Quickbooks is a common accounting software product used in many smaller and medium-sized businesses. Traditionally, Quickbooks was installed on a computer in the organisation, but nowadays it is also available as an online product. In other words, there is a cloud version. According to an article in Forbes in April 2012, as much as 35 million of Intuit (the owners of Quickbooks) customers use online software for accounting and tax returns. With anonymous data on 35 million small businesses, Intuit can obtain quite a lot of information for their own purposes in terms of capturing user needs and developing their products.

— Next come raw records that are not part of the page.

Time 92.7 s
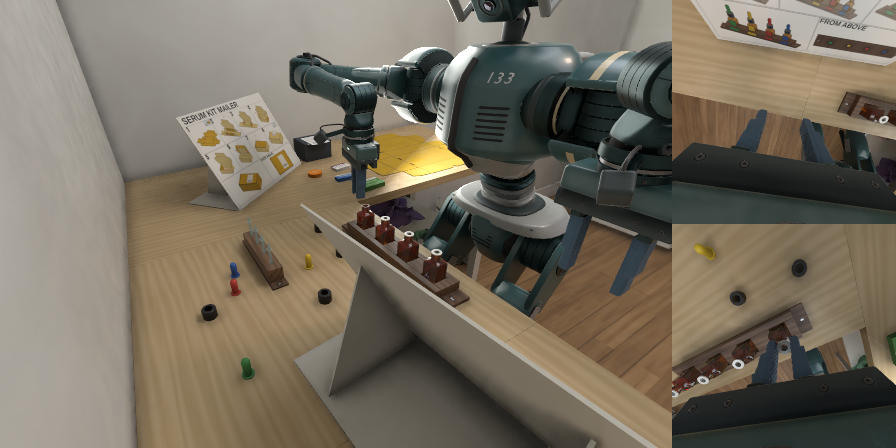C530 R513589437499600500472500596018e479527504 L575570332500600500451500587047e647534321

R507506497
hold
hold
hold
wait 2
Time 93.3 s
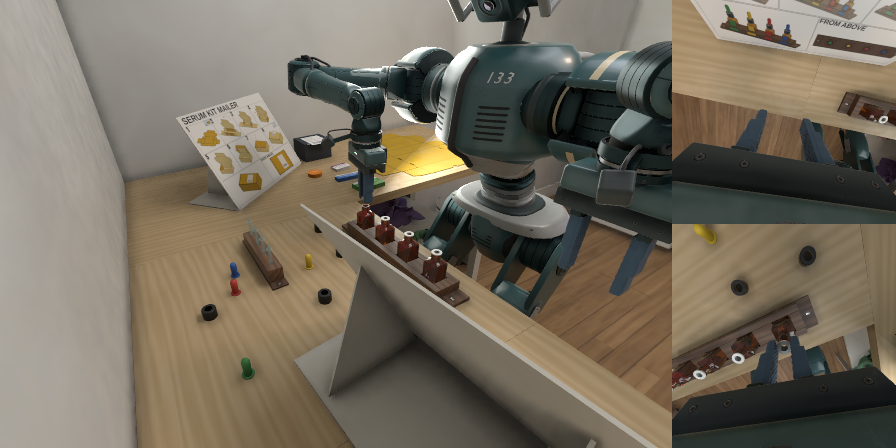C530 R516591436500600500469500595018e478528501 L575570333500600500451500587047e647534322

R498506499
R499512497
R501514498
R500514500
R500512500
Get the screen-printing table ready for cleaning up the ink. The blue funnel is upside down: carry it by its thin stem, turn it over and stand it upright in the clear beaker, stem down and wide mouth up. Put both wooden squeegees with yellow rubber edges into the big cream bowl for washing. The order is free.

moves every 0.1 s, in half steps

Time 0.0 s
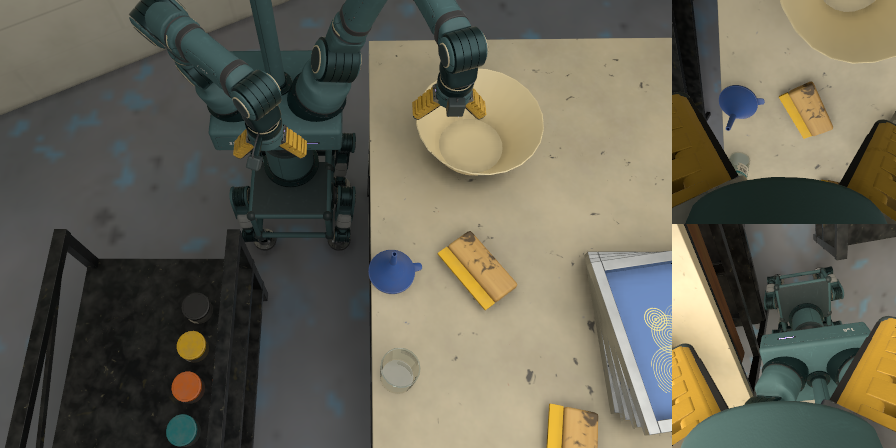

But they are also using this information to assist their customers. One great example cited in the Forbes article is a Trends feature. With this feature, a business owner can compare their business to average performance trends in the same sector, and even with similarly sized businesses. A comparison of sales, operating margins and payroll cost is possible. This kind of information would be really useful for any small business and typically such a business would have neither the time or resources to obtain such data.
What is big data?
This post gives you a brief introduction to “big data”, a term used in many circles and in many businesses. The following posts will then give some examples from real business to help you understand the effects this might have on accounting and accountants.
Although the term big data has become mainstream in recent years, it has been used for a decade or more by scientists to simply describe very large amounts of data. Diebold (2003) defines big data as follows:
Big data refers to the explosion of quantity (and sometimes, quality) of available and potentially relevant data, largely the result of recent and unprecedented advances in data recording and storage technology.
It is hard to believe that this definition although only a decade or so old, bears little resemblance to what can be achieved today in terms of data collection. Devices such as smartphones and tablets in a cloud-computing environment allow users to use cloud-based services (such as software or social networks) and, in turn, data can be collected through these devices and stored elsewhere in the cloud. The result is vast potentially vast amount of data, which can be analysed for many purposes, including business decisions. Facebook has about a billion users, there are about 500 million tweets per day sent on Twitter and Google handles about 3 billion search queries per day. These vast uses of each of the mentioned websites/network generates hitherto unknown amounts of data, some of which may be useful, some of which may not. In an article for Forbes, Feinleib notes three issues with big data, which give a good insight into what it is, and the problems facing business:
1) big-data is ill-defined.. We are not sure what exactly big data is, but a Jevons Paradox seems to exist in the world of big data. As technology evolved to allow the storage and analysis of large volumes of data, more data is being stored and analysed by organisations.
2) big data is intimidating. He asks “how do we make big data approachable” from perspectives such as having tools to analyse data, to getting the right insights and information from the data.
3) big data is immediate. Huge volumes of data are generated, but the analytical value of this data can decay rapidly. For example, in the near future companies like Google and Groupon may display adverts on mobile devices for businesses in the immediate proximity of a consumer – the time to analyse and act on this data could be a matter of minutes, or even seconds.
References:
Diebold, F. 2003, “ ‘Big Data’ Dynamic Factor Models for Macroeconomic Measurement and Forecasting” (Discussion of Reichlin and Watson papers), in M. Dewatripont, L.P. Hansen and S.Turnovsky (eds.), Advances in Economics and Econometrics, Eighth World Congress of the Econometric Society. Cambridge: Cambridge University Press, 115-122.